Mandie is so blunt, which I usually love but sometimes get irritated with her for. On Saturday, I loved it. She asked, point-blank, what’s going on with me and Daniel. He said, “I think we determined that last night.” Meaning, he loves me, he’s going to keep me, and Michael and Casey will one day share a room with bunk beds. I was over the moon! He also admitted that he’s scared that when Dave leaves I’ll go with him. I got up from the chair I’d been sitting in, got face to face with him and told him I will never, ever leave him. I started crying. I’m so scared, that in a few days he’ll say it was all said “in the moment,” that he doesn’t love me, that there’s no “us” and never will be. I cried for a while but eventually calmed down and was able to enjoy the rest of the evening.

We went to the liquor store for more drinks, so we wouldn’t be drinking all their stuff all night, and I let him drive my car. I am always so scared to let other people drive my car, so that was a huge thing for me.

We kept socializing until about 11, when we were getting tired. We got the air mattress set up in the basement and crawled into bed together. He fell asleep quickly again, and I wasn’t far behind.

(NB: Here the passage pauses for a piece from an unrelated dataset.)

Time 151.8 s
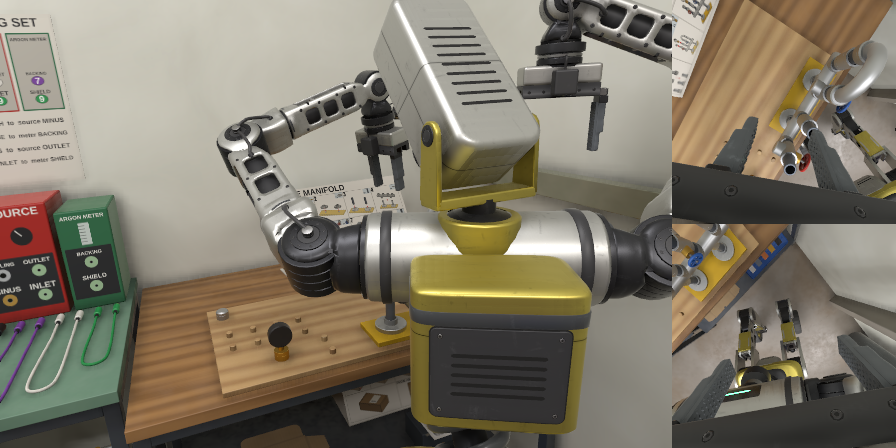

I had a dream, at least I’m pretty sure it was a dream, that we looked at each other and said, at the same time, “Marry me.” I don’t “need” that piece of paper to say he’s mine, but I would love to have it anyway.

Sunday morning we woke up in each other’s arms but were both pretty sore. We got some coffee and socialized a bit as people started waking up. When we finally got on the road, I let him drive again. It was much the same as the way down to Illinois, we spent the entire time jamming out while holding hands.

We stopped and ate at the Cracker Barrel in Davenport, then continued the drive. When we got close to Cashton, he took me to a lake he used to swim in when he was younger. We were both a little worked up, but he was still mad at his mom so understandably didn’t want to take me there.

He drove the rest of the way to his parents’ house and got his stuff out of my car. We kissed and told each other we loved each other before I got back into the driver’s seat to head home.

I had to stop for gas once I got back to Tomah, and then got home shortly after. I stopped in to see Casey right away. He was watching stuff on his tablet. I got my stuff unpacked while booting up the computer, then got in the shower. I was so happy but wanted to cry at the same time. I’m not sure whether they were tears of happiness or fear.

I got Casey’s bedtime stuff out and he slowly worked on getting ready for bed while I got on ArcheAge to deal with my gardening and excess labor.

Jennifer came over, which irritated me because that would mean Max was locked in the basement again when he had just been locked down there the night before.

I read to Casey from his Dog Man comic book, then tucked him in. I went back to the computer to work on the two days of free book & paid emails I had waiting for me. I had wanted to get on Fallout, but I couldn’t stay awake. When the emails were done, I shut down and went to bed.